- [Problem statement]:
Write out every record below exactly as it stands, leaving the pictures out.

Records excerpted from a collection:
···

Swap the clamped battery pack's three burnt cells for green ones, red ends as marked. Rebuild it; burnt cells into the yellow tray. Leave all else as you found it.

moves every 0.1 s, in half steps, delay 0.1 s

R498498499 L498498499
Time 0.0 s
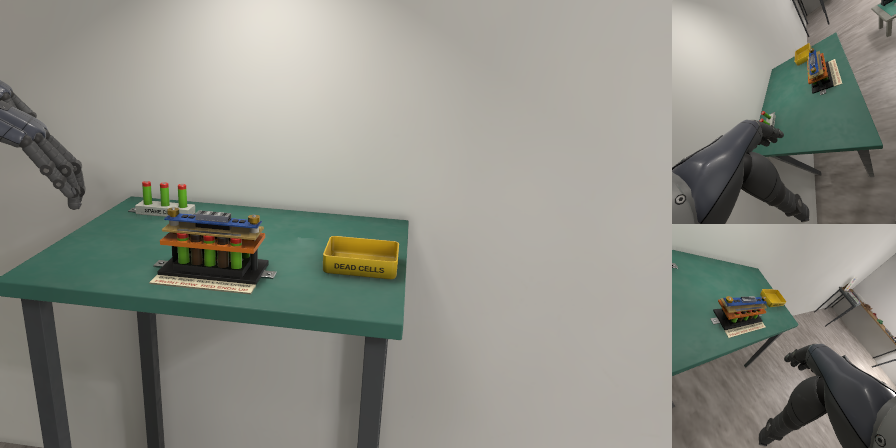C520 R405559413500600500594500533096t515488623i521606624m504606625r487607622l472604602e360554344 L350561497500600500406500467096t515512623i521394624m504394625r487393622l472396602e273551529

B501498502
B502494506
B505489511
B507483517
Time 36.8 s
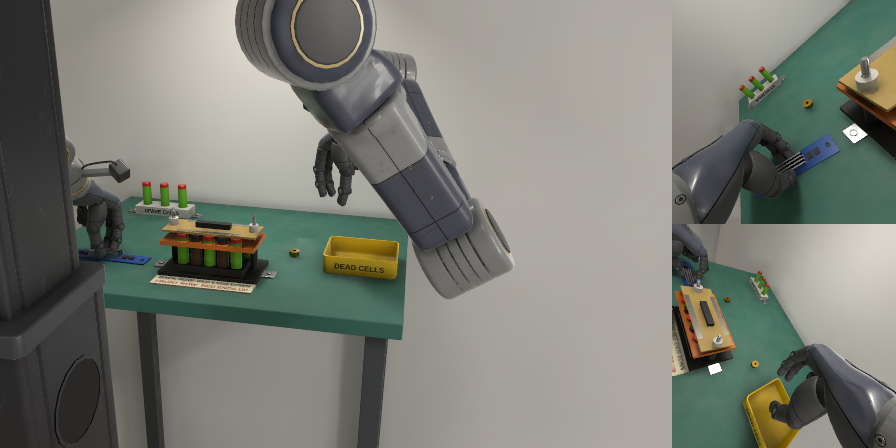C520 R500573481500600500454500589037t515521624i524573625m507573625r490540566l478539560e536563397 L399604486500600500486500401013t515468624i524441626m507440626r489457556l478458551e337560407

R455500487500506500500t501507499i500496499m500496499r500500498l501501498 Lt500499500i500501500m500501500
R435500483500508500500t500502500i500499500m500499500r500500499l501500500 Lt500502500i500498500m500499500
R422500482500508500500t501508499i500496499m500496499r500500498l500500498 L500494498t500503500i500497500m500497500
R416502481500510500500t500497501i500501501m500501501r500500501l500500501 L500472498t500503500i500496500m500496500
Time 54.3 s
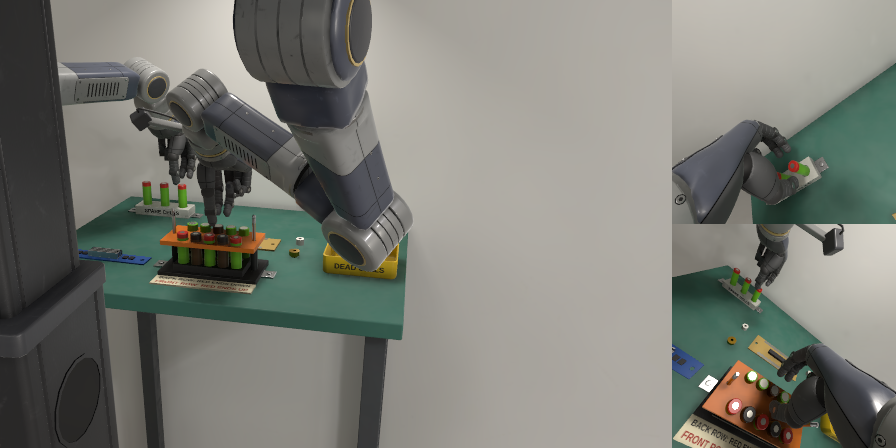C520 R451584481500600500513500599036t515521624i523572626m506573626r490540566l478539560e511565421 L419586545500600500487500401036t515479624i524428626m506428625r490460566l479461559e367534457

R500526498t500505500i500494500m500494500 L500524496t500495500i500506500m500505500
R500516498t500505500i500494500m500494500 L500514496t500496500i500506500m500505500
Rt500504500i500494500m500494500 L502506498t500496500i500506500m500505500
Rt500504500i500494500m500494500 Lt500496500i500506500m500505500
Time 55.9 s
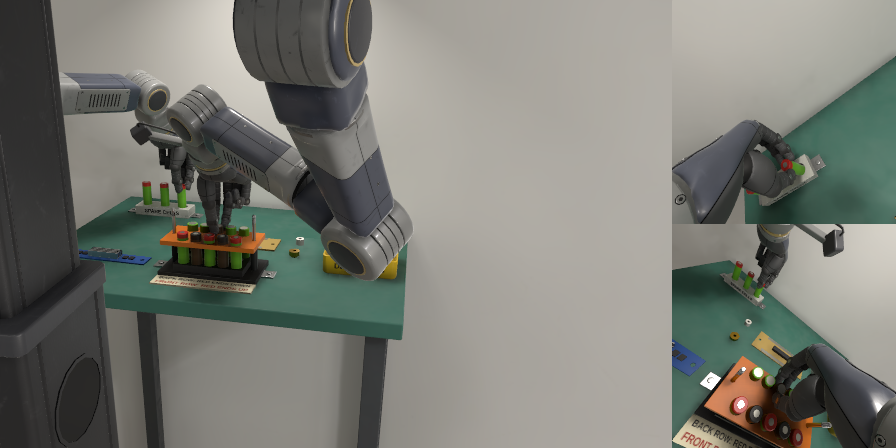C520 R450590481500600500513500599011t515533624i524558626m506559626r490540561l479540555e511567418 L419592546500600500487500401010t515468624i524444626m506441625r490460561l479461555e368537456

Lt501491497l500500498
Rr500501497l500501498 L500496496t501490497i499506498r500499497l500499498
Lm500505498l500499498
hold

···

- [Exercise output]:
Swap the clamped battery pack's three burnt cells for green ones, red ends as marked. Rebuild it; burnt cells into the yellow tray. Leave all else as you found it.

moves every 0.1 s, in half steps, delay 0.1 s

R498498499 L498498499
Time 0.0 s
C520 R405559413500600500594500533096t515488623i521606624m504606625r487607622l472604602e360554344 L350561497500600500406500467096t515512623i521394624m504394625r487393622l472396602e273551529

B501498502
B502494506
B505489511
B507483517
Time 36.8 s
C520 R500573481500600500454500589037t515521624i524573625m507573625r490540566l478539560e536563397 L399604486500600500486500401013t515468624i524441626m507440626r489457556l478458551e337560407

R455500487500506500500t501507499i500496499m500496499r500500498l501501498 Lt500499500i500501500m500501500
R435500483500508500500t500502500i500499500m500499500r500500499l501500500 Lt500502500i500498500m500499500
R422500482500508500500t501508499i500496499m500496499r500500498l500500498 L500494498t500503500i500497500m500497500
R416502481500510500500t500497501i500501501m500501501r500500501l500500501 L500472498t500503500i500496500m500496500
Time 54.3 s
C520 R451584481500600500513500599036t515521624i523572626m506573626r490540566l478539560e511565421 L419586545500600500487500401036t515479624i524428626m506428625r490460566l479461559e367534457

R500526498t500505500i500494500m500494500 L500524496t500495500i500506500m500505500
R500516498t500505500i500494500m500494500 L500514496t500496500i500506500m500505500
Rt500504500i500494500m500494500 L502506498t500496500i500506500m500505500
Rt500504500i500494500m500494500 Lt500496500i500506500m500505500
Time 55.9 s
C520 R450590481500600500513500599011t515533624i524558626m506559626r490540561l479540555e511567418 L419592546500600500487500401010t515468624i524444626m506441625r490460561l479461555e368537456

Lt501491497l500500498
Rr500501497l500501498 L500496496t501490497i499506498r500499497l500499498
Lm500505498l500499498
hold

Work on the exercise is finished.